Workflow 2: Lightroom to Firefly Web

Not on the Photoshop Beta? No problem. You can get to the same place via Lightroom's sharing feature.

  1. Share to Firefly. In Lightroom, hit the Share button (top right) and select Firefly: Edit an image. This opens your browser and drops the photo straight into the Adobe Firefly web interface.

  2. Settings and generate. Select Firefly Image 5, bump the resolution to 2K, use the same prompt ("remove the fence from this picture"), and hit generate.

  3. Back to Photoshop. Download the cleaned image, go back to Lightroom, and open the original file in the regular version of Photoshop.

  4. Stack and align. Use File > Place Embedded to bring the Firefly-cleaned version in on top of your original. Rasterise the top layer, select both layers, then go to Edit > Auto-Align Layers to make sure everything lines up perfectly.

  5. The masking trick. Same principle as Workflow 1: use the Object Selection Tool to select the bird and the rock, then hold Option (Mac) or Alt (Windows) and click the mask icon. This hides the AI version of the bird and brings back the sharp, high-detail original underneath.

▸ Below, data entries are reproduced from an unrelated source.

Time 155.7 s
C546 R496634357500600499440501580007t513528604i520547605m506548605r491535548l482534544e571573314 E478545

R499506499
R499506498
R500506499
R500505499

Why the masking step matters

This is the part I think is really important. It's not about letting AI take over the whole image. It's about using it to fix a specific problem, in this case the background, while keeping the actual subject exactly as it was captured in the RAW file. The integrity of the original is what you're protecting.

Have a look through your archives. Chances are there are shots you wrote off because of something in the background. It might be worth giving them another look.

NEW 💥 Photoshop's One-Click Auto Distraction Removal

Adobe has just dropped a seriously powerful update to the Remove Tool in the Photoshop Public Beta (version 27.6.0), and it’s a total game-changer for cleaning up your photos. It can now automatically scan your entire image, identify distractions across 26 different categories, and let you remove them with a single click.

Here is a quick look at how it works and how you can start using it to save yourself hours of manual cloning and healing.

What is the New "General Distractions" Feature?

Previously, the Remove Tool had specific buttons for "Wires and Cables" or "People." This new update introduces General Distractions. It uses generative AI to find things like trash cans, signs, vehicles, and even stray animals that might be cluttering up your shot.

How to Use It: A 3-Step Tutorial

Before you start, make sure you have GPU hardware acceleration turned on in your Photoshop settings (Preferences > Performance) to ensure the tool runs smoothly.

1. Select the Remove Tool

Head over to your toolbar and select the Remove Tool. In the options bar at the top, make sure Sample All Layers is ticked and, most importantly, check the Create New Layer box. This acts as a fail-safe, putting all your removals on a separate layer so you can easily bring things back if you change your mind later.

2. Find Your Distractions

In the options bar, click on the Find Distractions dropdown and choose General Distractions, then click Find. Photoshop will take a few moments to scan the image. When it’s finished, it will highlight potential distractions with color-coded overlays.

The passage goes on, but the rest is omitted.